Sunday, October 09, 2011

I Should Be a Horror Writer

I have a terrific imagination, particularly when it comes to imagining the worst. The least little thing can send my mind scurrying down dark tunnels towards disaster.

There was one place I lived where I hated to clean the bathroom. Every time I started scrubbing it, I'd notice this odd smell. I was convinced there was something nasty living in the drains or the walls that was going to poison me and kill me. I'd die and no one would find the body until several weeks later. They'd do an autopsy and pronounce that I'd died of a heart attack or stroke, blissfully unaware of the evil POISON that had really killed me.


A few weeks back, I heard a series of explosions in the middle of the night. There were two at around 11:00 PM, one at midnight, and another at about 1:00 AM. Just as I'd start to relax, there'd be another one. Each time I got up, walked around the house waiting for another bang so I could pinpoint where it was coming from, but nothing happened. Until I sat back down in front of the TV and relaxed for a while. I went outside to see if my neighbors had noticed it. All the houses were dark. I was the only one prowling the yard, shining a flashlight up on the roof to see if anything had fallen on it.

After the midnight explosion, I went to the garage and got the ladder so I could see up in the attic. All I could think of was that there was gas accumulating in the furnace until it reached the explosive point. I mean, the whole house shook on the first explosion, so it must have been close, right? Since there are no basements in Arizona, furnaces are in the attic or the garage. Mine hangs from the roof beams. I couldn't smell anything or see anything, but I also couldn't get up into the attic. I only have a ladder tall enough to reach the vent to change the air filter and I am too short to boost myself up through the hatch in the ceiling.

At 1:00 AM, knowing I would never get to sleep, I woke up a couple I know from church and asked if the husband could come over and check out the attic for me. He did. No gas. No critters. He did the same examination outside my house that I'd done with the flashlight and couldn't find anything wrong. Eventually, he left.

Two days later, there was a story in the paper about the explosions. It seems that there were some leaking containers from Raytheon that needed to be detonated immediately, so they were taken to Davis-Monthan Air Force Base and set off there. In the middle of the night. Exactly at the times I had heard them. Lots of people had called the police about the explosions, recognizing that they were occurring somewhere not inside their own homes.

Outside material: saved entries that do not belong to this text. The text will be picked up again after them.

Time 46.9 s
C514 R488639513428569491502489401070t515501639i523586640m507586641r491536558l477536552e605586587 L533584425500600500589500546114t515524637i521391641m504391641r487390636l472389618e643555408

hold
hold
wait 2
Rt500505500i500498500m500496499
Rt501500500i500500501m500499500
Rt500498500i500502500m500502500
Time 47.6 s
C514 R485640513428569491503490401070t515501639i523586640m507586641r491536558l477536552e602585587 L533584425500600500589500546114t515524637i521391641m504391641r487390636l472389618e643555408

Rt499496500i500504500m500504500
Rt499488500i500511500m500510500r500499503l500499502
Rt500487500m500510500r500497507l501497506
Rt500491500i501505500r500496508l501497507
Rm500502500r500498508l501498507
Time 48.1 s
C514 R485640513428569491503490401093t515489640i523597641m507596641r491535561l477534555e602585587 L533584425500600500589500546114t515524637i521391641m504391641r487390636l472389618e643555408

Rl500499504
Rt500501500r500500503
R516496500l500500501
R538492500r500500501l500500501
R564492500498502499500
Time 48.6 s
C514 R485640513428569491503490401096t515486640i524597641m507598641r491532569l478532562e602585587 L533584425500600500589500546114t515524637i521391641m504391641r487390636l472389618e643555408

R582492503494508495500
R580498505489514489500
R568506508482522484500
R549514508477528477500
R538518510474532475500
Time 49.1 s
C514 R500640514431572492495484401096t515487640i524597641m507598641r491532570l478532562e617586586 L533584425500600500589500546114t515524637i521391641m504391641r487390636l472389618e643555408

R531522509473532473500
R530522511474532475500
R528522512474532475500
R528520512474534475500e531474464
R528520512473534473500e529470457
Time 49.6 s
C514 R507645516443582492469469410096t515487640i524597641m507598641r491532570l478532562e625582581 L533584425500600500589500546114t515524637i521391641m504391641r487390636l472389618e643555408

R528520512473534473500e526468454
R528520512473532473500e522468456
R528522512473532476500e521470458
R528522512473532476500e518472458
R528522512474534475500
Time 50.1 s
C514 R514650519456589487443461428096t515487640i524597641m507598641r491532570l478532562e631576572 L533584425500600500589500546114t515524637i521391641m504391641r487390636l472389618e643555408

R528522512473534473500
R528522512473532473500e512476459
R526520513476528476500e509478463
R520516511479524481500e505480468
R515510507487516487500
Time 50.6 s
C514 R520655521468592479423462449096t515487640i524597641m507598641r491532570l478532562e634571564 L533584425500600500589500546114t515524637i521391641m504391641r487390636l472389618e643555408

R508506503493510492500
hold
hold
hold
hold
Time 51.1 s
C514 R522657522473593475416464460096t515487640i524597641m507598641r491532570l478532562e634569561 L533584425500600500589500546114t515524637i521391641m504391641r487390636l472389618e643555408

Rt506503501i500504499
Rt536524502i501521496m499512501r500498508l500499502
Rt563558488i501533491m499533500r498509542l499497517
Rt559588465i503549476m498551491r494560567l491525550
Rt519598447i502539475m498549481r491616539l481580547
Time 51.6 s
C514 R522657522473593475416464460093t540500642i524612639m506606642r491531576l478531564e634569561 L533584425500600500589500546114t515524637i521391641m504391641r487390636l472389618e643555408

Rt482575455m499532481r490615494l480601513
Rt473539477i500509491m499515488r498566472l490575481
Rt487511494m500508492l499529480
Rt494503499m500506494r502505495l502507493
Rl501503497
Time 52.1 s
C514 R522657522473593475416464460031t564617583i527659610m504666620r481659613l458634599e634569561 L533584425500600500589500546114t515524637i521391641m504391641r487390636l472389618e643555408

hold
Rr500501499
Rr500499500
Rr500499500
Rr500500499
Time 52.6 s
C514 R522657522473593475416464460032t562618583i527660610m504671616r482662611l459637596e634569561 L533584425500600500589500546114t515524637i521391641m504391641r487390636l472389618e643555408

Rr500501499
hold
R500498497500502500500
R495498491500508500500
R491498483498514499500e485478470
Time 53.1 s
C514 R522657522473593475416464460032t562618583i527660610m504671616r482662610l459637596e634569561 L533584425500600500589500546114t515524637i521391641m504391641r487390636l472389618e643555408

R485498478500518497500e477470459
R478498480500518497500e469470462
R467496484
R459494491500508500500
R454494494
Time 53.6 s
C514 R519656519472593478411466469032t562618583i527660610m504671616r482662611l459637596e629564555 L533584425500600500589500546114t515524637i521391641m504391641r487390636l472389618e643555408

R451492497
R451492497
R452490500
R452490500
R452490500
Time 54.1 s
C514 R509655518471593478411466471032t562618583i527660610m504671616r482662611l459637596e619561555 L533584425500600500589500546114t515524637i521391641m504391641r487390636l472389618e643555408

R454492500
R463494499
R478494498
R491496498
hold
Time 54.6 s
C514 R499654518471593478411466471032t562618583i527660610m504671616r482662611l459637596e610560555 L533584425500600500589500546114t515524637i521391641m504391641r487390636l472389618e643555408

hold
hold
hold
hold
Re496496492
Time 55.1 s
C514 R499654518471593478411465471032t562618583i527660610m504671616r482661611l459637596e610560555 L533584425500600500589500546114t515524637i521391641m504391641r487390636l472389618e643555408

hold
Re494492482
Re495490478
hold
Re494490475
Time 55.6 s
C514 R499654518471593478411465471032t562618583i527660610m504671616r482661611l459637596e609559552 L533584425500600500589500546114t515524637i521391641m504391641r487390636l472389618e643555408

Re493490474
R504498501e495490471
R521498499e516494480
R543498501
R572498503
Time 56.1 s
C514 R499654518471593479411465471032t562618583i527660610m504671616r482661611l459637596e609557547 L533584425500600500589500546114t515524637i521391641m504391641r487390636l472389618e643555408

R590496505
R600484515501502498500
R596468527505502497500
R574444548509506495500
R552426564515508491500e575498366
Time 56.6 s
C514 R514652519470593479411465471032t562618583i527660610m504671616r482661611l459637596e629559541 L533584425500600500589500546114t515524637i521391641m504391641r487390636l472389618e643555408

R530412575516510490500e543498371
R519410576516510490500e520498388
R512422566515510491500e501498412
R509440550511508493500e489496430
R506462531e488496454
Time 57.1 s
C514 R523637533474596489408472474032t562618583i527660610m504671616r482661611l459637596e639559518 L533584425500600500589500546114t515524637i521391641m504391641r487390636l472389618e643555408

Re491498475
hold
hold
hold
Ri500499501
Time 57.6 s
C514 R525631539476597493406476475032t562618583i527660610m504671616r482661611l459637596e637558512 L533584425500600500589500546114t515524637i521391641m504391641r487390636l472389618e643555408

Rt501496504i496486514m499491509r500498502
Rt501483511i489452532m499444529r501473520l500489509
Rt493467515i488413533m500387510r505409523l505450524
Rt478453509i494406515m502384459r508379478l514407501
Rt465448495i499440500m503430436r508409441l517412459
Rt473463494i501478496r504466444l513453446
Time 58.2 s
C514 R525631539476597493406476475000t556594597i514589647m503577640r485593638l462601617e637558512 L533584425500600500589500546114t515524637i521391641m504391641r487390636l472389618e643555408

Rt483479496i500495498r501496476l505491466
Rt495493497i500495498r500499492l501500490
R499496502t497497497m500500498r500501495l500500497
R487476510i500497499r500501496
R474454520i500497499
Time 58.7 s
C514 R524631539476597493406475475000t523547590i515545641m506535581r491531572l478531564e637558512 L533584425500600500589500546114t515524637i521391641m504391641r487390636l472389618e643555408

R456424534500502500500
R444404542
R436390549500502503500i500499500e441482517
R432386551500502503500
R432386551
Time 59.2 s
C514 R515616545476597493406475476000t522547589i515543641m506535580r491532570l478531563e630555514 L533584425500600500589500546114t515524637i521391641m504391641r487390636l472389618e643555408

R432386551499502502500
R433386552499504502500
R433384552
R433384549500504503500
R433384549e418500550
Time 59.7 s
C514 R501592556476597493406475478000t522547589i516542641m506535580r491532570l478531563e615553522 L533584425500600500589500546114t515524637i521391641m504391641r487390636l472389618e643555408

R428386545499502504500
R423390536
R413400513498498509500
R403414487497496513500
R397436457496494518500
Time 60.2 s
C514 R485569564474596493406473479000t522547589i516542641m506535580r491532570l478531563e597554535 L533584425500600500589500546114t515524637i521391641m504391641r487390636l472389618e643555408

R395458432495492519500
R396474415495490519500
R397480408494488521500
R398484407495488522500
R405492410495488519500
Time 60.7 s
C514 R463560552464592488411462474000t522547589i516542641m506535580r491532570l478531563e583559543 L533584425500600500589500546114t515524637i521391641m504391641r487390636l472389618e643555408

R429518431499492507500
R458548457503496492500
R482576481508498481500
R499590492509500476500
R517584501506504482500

 This happened to be the night after there was a total lockdown on the base all afternoon, supposedly because there was a mysterious gunman. There was no access for hours, even to the point of not letting the school children leave. Afterwards, they said there had been no gunman.

So I start playing my "what if?" game and thinking that the gunman story was a cover and that the real problem had been that some top secret weapon had gotten out of control. They had kept the base closed so no one would see what was really going on. And they detonated whatever it was in the middle of the night for the same reason. I stopped before I got to the scenario that they really hadn't gotten it under control and it was still a threat to detonate in the middle of some other night and blow up the neighborhood. Barely.

Then I found a small snake, tiny really, in a glue trap the exterminator had put near the garage door. Immediately the phrase "nest of vipers" came to mind. I had to mentally beat down the image of a bunch of writhing snakes living in my yard before I started obsessing about it.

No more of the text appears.